JPMorgan further pointed out that Dell's growth is not solely reliant on the AI sector, as its traditional server and PC businesses have also seen significant recovery.
From an institutional perspective, Dell is not simply relying on AI concept hype to drive up its valuation but is experiencing Resonant type (resonant) growth across its entire business line. More crucially, amidst the continuous rise in DRAM and NAND memory chip prices and increasing upstream cost pressures, Dell has still managed to stabilize its profitability and maintain stable profit margins.
JPMorgan analysis stated that relying on its scale advantages, mature supply chain system, and industry pricing power, Dell can effectively pass on upstream raw material cost pressures to downstream customers, a core advantage significantly superior to most IT hardware peers.
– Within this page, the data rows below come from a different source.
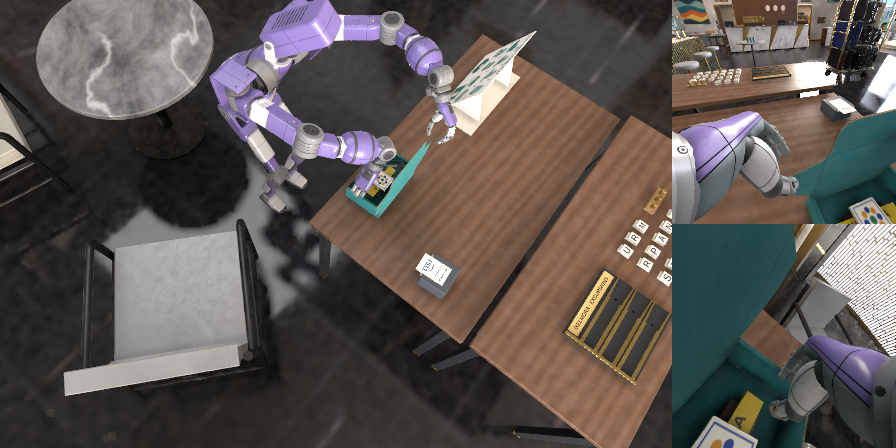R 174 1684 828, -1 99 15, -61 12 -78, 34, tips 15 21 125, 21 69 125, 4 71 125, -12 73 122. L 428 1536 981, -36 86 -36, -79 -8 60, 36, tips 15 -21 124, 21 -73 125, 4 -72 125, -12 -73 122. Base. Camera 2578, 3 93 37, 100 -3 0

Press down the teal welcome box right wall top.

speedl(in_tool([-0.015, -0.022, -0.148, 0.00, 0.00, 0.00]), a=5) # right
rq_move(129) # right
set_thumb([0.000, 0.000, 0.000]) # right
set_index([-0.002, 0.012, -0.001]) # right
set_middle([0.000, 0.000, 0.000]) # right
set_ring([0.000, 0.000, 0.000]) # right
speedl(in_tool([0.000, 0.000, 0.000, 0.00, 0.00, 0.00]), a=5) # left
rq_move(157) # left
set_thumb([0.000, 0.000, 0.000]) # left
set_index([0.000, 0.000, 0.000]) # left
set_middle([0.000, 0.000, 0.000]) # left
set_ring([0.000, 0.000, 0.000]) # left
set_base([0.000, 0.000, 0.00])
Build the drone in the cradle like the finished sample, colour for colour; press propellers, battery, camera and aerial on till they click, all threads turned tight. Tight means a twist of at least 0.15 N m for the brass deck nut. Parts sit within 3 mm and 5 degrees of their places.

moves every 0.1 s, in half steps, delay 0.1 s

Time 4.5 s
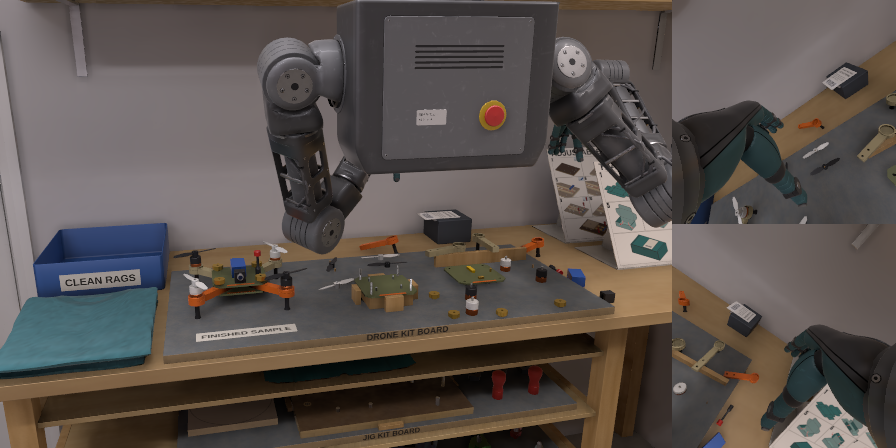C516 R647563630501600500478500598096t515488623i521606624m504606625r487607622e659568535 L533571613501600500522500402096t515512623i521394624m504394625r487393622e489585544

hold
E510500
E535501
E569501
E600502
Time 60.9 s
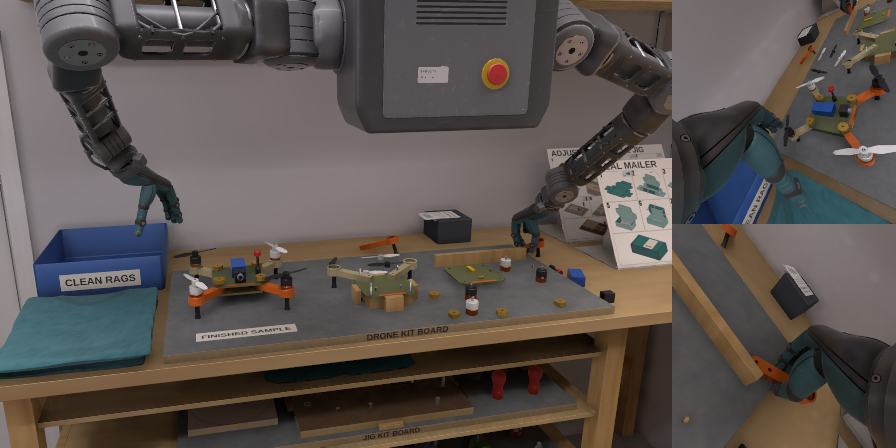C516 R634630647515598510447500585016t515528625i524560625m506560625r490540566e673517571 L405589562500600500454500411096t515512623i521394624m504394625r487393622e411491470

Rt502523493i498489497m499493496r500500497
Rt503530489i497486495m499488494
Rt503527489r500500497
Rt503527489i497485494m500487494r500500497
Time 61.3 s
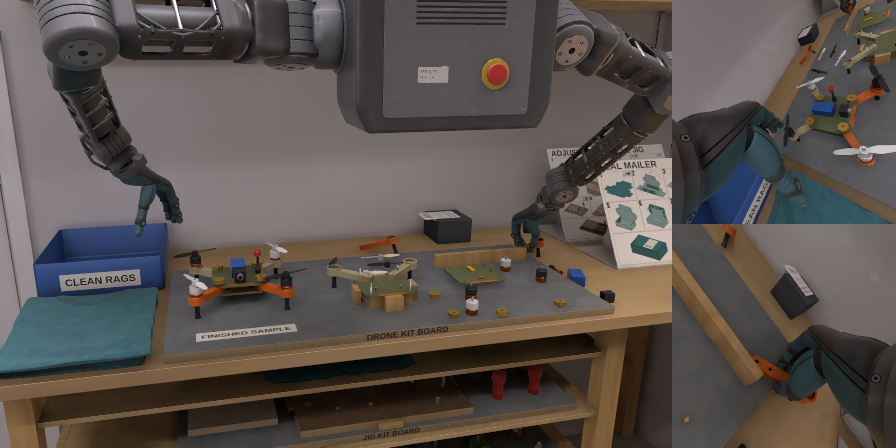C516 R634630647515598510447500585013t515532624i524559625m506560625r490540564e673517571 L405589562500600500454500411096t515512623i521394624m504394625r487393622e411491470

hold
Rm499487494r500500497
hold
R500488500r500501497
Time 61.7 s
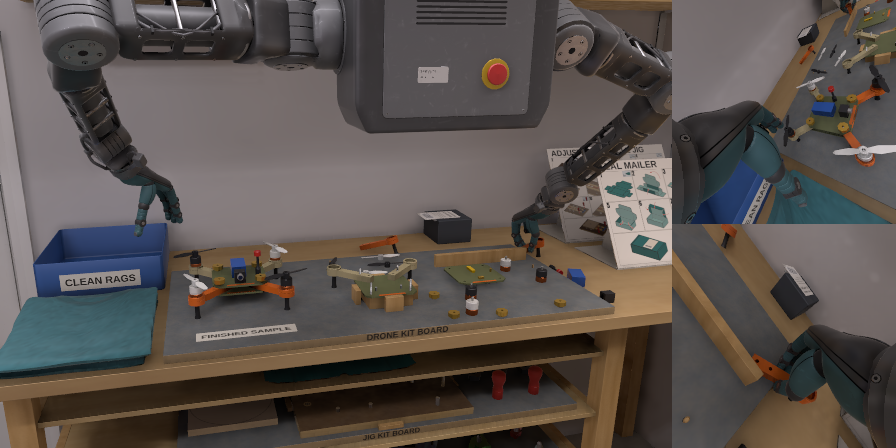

Citigroup simultaneously released a research report, maintaining its "buy" rating for Dell and raising its target price from the previous $290 to $475. Citigroup stated that the core driving factor behind Dell's nearly 35% stock price surge is its better-than-expected quarterly performance and raised full-year performance guidance. Its first-quarter revenue growth of 88% year-on-year significantly exceeded the upper limit of market expectations and Wall Street's consensus forecast, coupled with scale expansion and profit margin improvement, leading to significant growth in earnings per share. The overall performance guidance fully exceeded expectations, and the current market products continue to be in short supply, providing strong support for the stability of the company's order backlog in the second half of the year.
Kan Jian Finance believes that as the global AI infrastructure construction continues to accelerate, future industry orders will continue to extend to the entire AI industry chain, and a series of traditional hardware companies are likely to continue to benefit from this round of AI industry upgrade wave.